Monday, 10 November 2008

A day in Quito

I never know quite what to expect when I visit a new city for the first time.

Will it be warm; will it be modern; will I find wifi available; will I easily find an ATM machine that takes me card; will my hostel be far from the city centre; how badly will I get stiffed on my first taxi fare; will the language barrier be a problem? are all just a few of the many questions that whizz around my head.

Similarly a whole host of questions fly through my mind when I am due to meet a new person for a first time. Will they show up at all, was their photo genuine; how much English can they understand; how much of my Spanish can they understand; will they like me as a person; will I like them; are they a fake just after a visa / money; if they are female and single will there be any mutual attraction and either way will it cause any problems?

Thankfully almost every occasion I have been pleased and relieved to have met people that I have been able to connect with on some level and usually spend the next day or two enjoying each others company while we visit a variety of places, taste a variety of local dishes and of course I also do a few classic tourist things when I'm left to my own devices.

When I met my C' in Quito for the first time I was not sure what to think but quickly she put me at ease and we spend the next two days going all over the place to try and find the best places for me to take photos.

On the first morning we visited two of the highest parts of Quito to get a few decent panoramic photos, and it was here that I learned that Quito was not only medium temperature and grey most of the time, but also the city itself is situated between two ranges of mountains and so it not so much of an overall circular shape, but more like a long thin strip.

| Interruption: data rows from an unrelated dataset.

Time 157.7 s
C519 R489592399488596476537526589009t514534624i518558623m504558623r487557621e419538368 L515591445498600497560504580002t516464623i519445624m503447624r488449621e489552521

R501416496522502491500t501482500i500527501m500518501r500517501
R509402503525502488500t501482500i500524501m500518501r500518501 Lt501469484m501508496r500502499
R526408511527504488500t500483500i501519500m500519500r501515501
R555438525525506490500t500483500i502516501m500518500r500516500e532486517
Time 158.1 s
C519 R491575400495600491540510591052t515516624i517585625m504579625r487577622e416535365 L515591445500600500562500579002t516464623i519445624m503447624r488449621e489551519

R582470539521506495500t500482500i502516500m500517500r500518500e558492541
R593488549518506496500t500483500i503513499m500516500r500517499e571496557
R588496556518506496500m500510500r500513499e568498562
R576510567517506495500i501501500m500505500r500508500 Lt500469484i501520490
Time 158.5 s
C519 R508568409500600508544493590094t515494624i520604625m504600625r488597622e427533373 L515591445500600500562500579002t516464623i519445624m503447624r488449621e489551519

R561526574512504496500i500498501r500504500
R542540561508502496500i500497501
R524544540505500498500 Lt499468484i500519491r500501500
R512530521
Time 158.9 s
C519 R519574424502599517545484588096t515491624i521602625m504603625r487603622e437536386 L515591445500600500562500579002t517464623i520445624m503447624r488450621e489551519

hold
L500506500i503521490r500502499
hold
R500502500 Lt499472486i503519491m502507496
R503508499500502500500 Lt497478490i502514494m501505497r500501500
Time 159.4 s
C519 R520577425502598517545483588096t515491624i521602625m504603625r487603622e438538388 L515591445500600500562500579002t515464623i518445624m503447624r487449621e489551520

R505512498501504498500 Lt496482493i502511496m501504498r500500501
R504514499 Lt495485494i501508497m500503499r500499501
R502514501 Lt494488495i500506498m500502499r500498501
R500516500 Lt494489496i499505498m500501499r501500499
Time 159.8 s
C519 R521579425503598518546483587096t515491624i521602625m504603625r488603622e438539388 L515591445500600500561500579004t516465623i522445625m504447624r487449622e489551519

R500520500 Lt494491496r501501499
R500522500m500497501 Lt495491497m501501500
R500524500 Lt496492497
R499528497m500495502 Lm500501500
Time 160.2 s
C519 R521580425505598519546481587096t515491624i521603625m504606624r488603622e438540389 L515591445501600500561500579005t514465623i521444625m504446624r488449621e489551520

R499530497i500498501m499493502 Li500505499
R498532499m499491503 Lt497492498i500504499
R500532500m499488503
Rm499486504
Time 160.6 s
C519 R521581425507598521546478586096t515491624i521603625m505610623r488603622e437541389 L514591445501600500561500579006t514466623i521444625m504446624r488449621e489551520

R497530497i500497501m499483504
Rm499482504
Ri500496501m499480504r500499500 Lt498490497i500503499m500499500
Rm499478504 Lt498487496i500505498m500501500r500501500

The first high spot gave a nice view overlooking the north of the city, but it was not as high as the second which these days is only accessed safely accessable by the fornicular, the highest one in the world. Just like what happened at Manchu Picchu, when we arrived at the top the place was shrouded in dense cloud, but unfortunately the clouds and mist did not lift and then once the rain started lightly spitting down we decided to head back down, and almost like magic as we descended back down so the rain ceased and by the time we got down to the city centre again it was dry.

It was funny that on the way up I asked C' if the fornicular was the type that stopped midway and she assured me that in ten years of coming here it had never once paused or halted during service, so it was just my typical luck that it did indeed pause half way down, and at one of the scariest places to do so, where the distance from the car to the ground was at its greatest.

A less funny story was that C' told me about a couple of hikers who decided that it was a nice opportunity to go for a hike up the mountain and tragically both got struck by lightning and killed half way up, so you can imagine my desire for it to start up again.

For lunch we grabbed a Mexican and then went back so that I could grab a couple of hours siesta in the mid afternoon as we had planned a slightly later night than my usual, and I was still a bit tired from the previous days long autobus ride followed by a night of chatting and getting to know each other personally face to face.

C' had the great idea of going down to La Ronda, a region that has been recently cleaned up and made into almost a authentic tourist attraction region, and I was very impressed by the news that the locals were held accountable for their properties and fined should they let their buildings become run down, graffitied or in need of repainting. It was a nice place to visit and I especially enjoyed the whisky sweets and fruits on a stick covered in chocolate, yummy scrummy.

After a walk through the historic centre or town, where I got to see plenty of churches, cathedrals and both the president and the mayors mighty palaces, we stopped at a restaurant to try some traditional local cuisine and for this C' had chosen a favourite restaurant of hers, high up on the third floor and exclusive enough to have its own lift operator yet inexpensive enough for locals to use more than once a year.

The view from the rooftop restaurant was amazing and yet again I quietly cursed my cameras poor nighttime quaility, though to be fair it is good for just about everything else and it is small and light enough to slot into a pocket without needing a seperate bag so I shouldn't really complain.

Despite my prepatory siesta, the food, the drink ( a warm fruit and alcohol mix that I had a couple of and shuddered each time it hit the back of my throat ) and the darkness got the better of me and instead of hitting a club like we first planned we instead chose to go back and try for an early night in order to get a fresh start in the morning.